The function’s tier state is reset to allow re-promotion once execution stabilizes on the new shape.

This guarantees correctness: optimized code that guarded on a shape is never executed after that shape transitions. The cost is a one-time recompilation if the function remains hot.

Performance Characteristics

Tier	Throughput	Notes
Tier 0 (`Interpreted`)	~100ns/instruction (illustrative; awaiting v0.4 benchmark anchor)	Full bytecode interpretation with dispatch overhead
Tier 1 (`BaselineJit`)	Near-native for numeric code	Function call overhead reduced; no cross-function optimization
Tier 2 (`OptimizingJit`)	Native-class	Cross-function inlining eliminates call overhead; constant folding reduces work

Content-addressed caching amplifies the benefit across programs: same blob hash produces the same native code, so a function is compiled at most once globally. Shared utility functions that appear in many programs are compiled on first encounter and reused from cache for every subsequent load.

Typical promotion timeline for a hot inner loop:

First 100 calls: interpreted (Tier 0).
Calls 100-10,000: Tier 1 native code (compiled in background, available within milliseconds of crossing the threshold).
Beyond 10,000 calls: Tier 2 optimized code with inlined callees and propagated constants.

Fully Typed Native Values

The runtime is fully typed and zero-tag: every value has a compile-time-determined type, and there are no runtime type tags or tag-bit dispatch. The opcode encodes the type; the JIT generates code accordingly.

How values are represented

Values are native machine types. Scalars are raw f64 in XMM registers, raw i64/i32/i8/bool in GPR registers, and typed pointers to heap objects. The opcode carries the type — there is no runtime type classification.

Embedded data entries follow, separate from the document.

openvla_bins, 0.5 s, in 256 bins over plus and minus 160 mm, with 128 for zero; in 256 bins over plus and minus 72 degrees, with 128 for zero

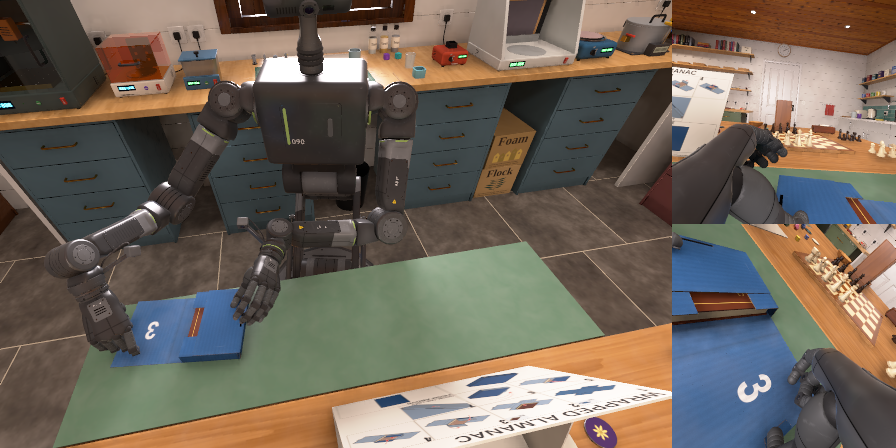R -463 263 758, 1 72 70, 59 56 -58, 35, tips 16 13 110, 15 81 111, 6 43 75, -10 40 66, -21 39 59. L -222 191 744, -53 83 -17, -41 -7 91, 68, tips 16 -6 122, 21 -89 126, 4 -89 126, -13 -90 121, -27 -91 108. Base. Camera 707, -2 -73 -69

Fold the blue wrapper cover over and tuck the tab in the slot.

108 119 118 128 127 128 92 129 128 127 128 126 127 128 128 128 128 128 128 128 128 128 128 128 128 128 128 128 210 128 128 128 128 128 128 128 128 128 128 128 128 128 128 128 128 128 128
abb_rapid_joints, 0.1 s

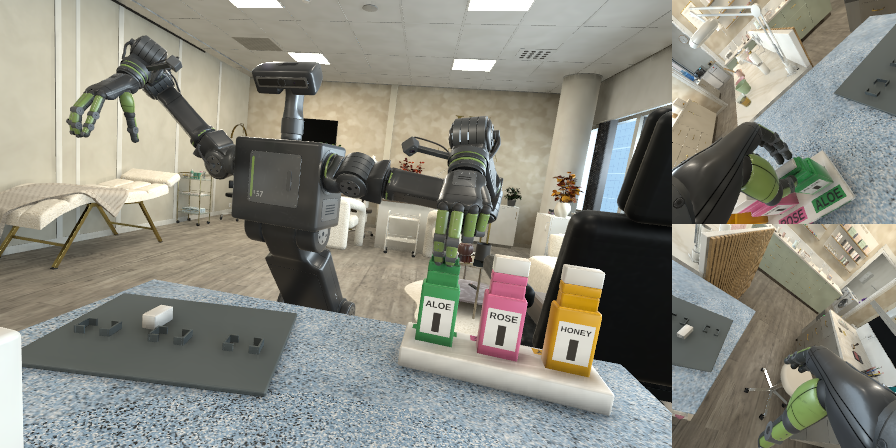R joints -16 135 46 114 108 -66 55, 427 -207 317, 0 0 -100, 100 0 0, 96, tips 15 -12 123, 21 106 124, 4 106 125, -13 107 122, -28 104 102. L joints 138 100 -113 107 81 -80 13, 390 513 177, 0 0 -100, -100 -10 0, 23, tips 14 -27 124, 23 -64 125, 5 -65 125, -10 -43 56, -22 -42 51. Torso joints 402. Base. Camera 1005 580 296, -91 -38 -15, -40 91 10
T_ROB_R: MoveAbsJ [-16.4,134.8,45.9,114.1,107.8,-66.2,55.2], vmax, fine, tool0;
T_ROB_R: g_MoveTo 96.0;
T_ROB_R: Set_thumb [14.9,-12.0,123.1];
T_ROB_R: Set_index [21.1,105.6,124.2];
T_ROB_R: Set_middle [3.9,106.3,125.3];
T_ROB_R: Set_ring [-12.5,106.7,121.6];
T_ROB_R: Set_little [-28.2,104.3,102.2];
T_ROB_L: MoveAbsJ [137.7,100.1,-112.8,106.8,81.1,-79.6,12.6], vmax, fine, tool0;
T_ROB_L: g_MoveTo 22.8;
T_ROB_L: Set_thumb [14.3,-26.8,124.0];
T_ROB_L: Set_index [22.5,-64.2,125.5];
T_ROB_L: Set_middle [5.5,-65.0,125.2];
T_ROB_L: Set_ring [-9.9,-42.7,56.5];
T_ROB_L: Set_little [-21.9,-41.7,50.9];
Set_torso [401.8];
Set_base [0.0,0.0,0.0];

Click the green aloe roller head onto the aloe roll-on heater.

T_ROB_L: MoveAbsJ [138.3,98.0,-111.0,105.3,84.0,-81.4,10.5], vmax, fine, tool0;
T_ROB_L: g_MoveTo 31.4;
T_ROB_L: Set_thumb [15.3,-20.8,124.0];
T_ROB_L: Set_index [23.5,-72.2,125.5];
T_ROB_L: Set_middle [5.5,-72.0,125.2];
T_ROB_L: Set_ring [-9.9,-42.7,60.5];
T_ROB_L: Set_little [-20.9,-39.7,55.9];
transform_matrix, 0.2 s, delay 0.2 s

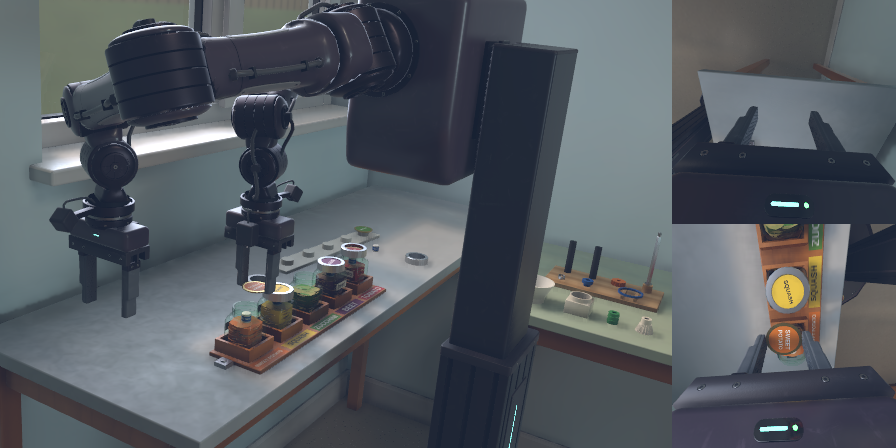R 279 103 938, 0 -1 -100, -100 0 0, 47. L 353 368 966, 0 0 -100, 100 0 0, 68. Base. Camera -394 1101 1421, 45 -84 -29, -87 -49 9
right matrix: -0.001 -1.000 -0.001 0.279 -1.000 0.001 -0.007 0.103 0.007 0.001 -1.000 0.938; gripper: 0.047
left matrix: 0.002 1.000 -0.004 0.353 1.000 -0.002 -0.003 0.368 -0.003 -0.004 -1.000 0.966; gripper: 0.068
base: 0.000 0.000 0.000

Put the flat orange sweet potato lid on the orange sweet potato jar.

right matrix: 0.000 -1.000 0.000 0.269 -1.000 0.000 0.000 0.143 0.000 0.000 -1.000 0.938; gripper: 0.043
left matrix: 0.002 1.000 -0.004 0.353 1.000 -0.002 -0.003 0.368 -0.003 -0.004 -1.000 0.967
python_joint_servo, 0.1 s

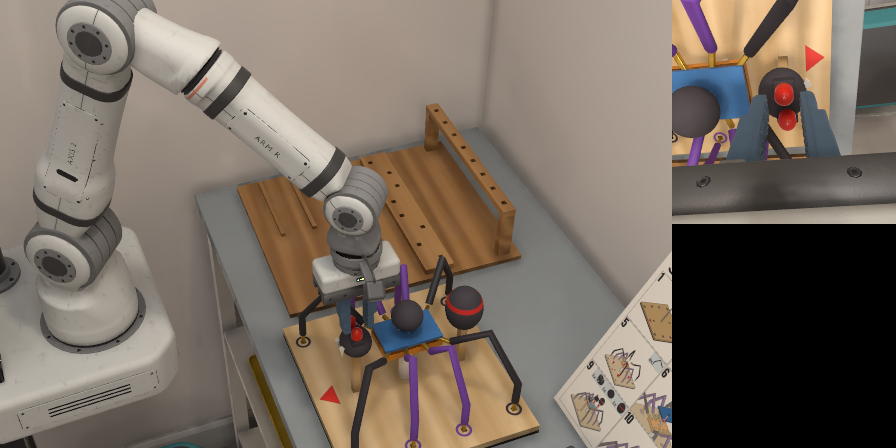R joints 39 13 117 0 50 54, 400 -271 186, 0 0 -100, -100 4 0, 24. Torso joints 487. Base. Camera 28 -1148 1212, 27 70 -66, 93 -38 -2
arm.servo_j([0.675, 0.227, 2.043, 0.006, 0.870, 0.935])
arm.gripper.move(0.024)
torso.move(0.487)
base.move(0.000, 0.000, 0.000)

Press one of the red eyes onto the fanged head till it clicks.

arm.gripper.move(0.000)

Arrays are typed contiguous buffers. Array<number> maps to TypedArray<f64> — a contiguous f64 buffer with a refcounted header. Element access is a single load instruction: movsd xmm0, [data + i*8]. No per-element type checking.

Structs are C-compatible fixed layouts. type Point { x: number, y: number } produces a #[repr(C)] layout with field offsets computed at compile time. point.x compiles to load f64 [ptr + 8] — no schema lookup, no field name resolution.

FFI uses typed signatures. The JIT-to-runtime FFI functions are monomorphized per type rather than passing untyped words — for example jit_v2_struct_get_f64(ptr: *const u8, offset: u32) -> f64 (crates/shape-jit/src/ffi/v2_struct.rs).

Heap objects share a unified header. All heap-allocated objects start with an 8-byte HeapHeader containing an AtomicU32 refcount at offset 0 for single-cycle access. Clone is atomic_add 1; drop is atomic_sub 1.

For the authoritative description of the typed runtime, see the runtime v2 spec.

Generics

Generics are monomorphized. Array<number> and Array<i32> are different types with different TypedArray instantiations, different opcodes, and different JIT code paths. There is no type erasure or boxing at generic boundaries.